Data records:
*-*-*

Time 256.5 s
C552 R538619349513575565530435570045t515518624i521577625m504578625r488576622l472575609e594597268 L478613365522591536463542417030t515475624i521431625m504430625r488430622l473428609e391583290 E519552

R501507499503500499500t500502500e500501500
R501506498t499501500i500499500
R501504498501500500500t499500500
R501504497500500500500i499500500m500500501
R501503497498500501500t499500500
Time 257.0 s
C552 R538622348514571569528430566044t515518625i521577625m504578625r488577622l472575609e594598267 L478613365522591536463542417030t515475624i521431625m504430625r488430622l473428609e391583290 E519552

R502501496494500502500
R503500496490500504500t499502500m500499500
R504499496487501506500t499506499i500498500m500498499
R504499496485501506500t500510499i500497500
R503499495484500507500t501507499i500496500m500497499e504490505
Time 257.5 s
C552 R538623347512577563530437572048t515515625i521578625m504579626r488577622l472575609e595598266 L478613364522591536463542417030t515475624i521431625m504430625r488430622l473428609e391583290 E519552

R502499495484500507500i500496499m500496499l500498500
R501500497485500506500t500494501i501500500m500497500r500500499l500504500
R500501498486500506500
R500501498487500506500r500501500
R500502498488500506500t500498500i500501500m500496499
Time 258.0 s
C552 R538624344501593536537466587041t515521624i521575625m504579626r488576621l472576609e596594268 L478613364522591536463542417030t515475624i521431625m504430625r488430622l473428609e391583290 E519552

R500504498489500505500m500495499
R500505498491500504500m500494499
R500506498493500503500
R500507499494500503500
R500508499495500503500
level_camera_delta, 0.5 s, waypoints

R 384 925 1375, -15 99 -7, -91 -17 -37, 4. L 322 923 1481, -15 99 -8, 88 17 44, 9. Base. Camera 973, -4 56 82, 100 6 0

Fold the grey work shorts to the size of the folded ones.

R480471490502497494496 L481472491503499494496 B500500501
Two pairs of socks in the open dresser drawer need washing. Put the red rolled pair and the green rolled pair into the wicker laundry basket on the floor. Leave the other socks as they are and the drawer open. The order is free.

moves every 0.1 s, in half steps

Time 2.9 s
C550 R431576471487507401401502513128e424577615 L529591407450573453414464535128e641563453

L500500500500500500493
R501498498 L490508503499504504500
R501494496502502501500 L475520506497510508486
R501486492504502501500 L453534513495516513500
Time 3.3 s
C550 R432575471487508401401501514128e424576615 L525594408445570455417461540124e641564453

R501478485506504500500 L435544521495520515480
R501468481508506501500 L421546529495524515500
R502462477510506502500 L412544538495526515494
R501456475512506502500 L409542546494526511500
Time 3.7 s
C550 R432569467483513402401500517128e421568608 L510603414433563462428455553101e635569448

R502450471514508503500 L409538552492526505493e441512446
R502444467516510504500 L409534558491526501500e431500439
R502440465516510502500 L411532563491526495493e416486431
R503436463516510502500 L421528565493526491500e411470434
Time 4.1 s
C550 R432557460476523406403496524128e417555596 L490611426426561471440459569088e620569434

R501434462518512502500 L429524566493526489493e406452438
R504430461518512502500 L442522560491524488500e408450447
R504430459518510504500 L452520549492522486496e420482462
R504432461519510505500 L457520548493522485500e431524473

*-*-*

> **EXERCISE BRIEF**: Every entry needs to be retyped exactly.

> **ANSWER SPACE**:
Time 256.5 s
C552 R538619349513575565530435570045t515518624i521577625m504578625r488576622l472575609e594597268 L478613365522591536463542417030t515475624i521431625m504430625r488430622l473428609e391583290 E519552

R501507499503500499500t500502500e500501500
R501506498t499501500i500499500
R501504498501500500500t499500500
R501504497500500500500i499500500m500500501
R501503497498500501500t499500500
Time 257.0 s
C552 R538622348514571569528430566044t515518625i521577625m504578625r488577622l472575609e594598267 L478613365522591536463542417030t515475624i521431625m504430625r488430622l473428609e391583290 E519552

R502501496494500502500
R503500496490500504500t499502500m500499500
R504499496487501506500t499506499i500498500m500498499
R504499496485501506500t500510499i500497500
R503499495484500507500t501507499i500496500m500497499e504490505
Time 257.5 s
C552 R538623347512577563530437572048t515515625i521578625m504579626r488577622l472575609e595598266 L478613364522591536463542417030t515475624i521431625m504430625r488430622l473428609e391583290 E519552

R502499495484500507500i500496499m500496499l500498500
R501500497485500506500t500494501i501500500m500497500r500500499l500504500
R500501498486500506500
R500501498487500506500r500501500
R500502498488500506500t500498500i500501500m500496499
Time 258.0 s
C552 R538624344501593536537466587041t515521624i521575625m504579626r488576621l472576609e596594268 L478613364522591536463542417030t515475624i521431625m504430625r488430622l473428609e391583290 E519552

R500504498489500505500m500495499
R500505498491500504500m500494499
R500506498493500503500
R500507499494500503500
R500508499495500503500
level_camera_delta, 0.5 s, waypoints

R 384 925 1375, -15 99 -7, -91 -17 -37, 4. L 322 923 1481, -15 99 -8, 88 17 44, 9. Base. Camera 973, -4 56 82, 100 6 0

Fold the grey work shorts to the size of the folded ones.

R480471490502497494496 L481472491503499494496 B500500501
Two pairs of socks in the open dresser drawer need washing. Put the red rolled pair and the green rolled pair into the wicker laundry basket on the floor. Leave the other socks as they are and the drawer open. The order is free.

moves every 0.1 s, in half steps

Time 2.9 s
C550 R431576471487507401401502513128e424577615 L529591407450573453414464535128e641563453

L500500500500500500493
R501498498 L490508503499504504500
R501494496502502501500 L475520506497510508486
R501486492504502501500 L453534513495516513500
Time 3.3 s
C550 R432575471487508401401501514128e424576615 L525594408445570455417461540124e641564453

R501478485506504500500 L435544521495520515480
R501468481508506501500 L421546529495524515500
R502462477510506502500 L412544538495526515494
R501456475512506502500 L409542546494526511500
Time 3.7 s
C550 R432569467483513402401500517128e421568608 L510603414433563462428455553101e635569448

R502450471514508503500 L409538552492526505493e441512446
R502444467516510504500 L409534558491526501500e431500439
R502440465516510502500 L411532563491526495493e416486431
R503436463516510502500 L421528565493526491500e411470434
Time 4.1 s
C550 R432557460476523406403496524128e417555596 L490611426426561471440459569088e620569434

R501434462518512502500 L429524566493526489493e406452438
R504430461518512502500 L442522560491524488500e408450447
R504430459518510504500 L452520549492522486496e420482462
R504432461519510505500 L457520548493522485500e431524473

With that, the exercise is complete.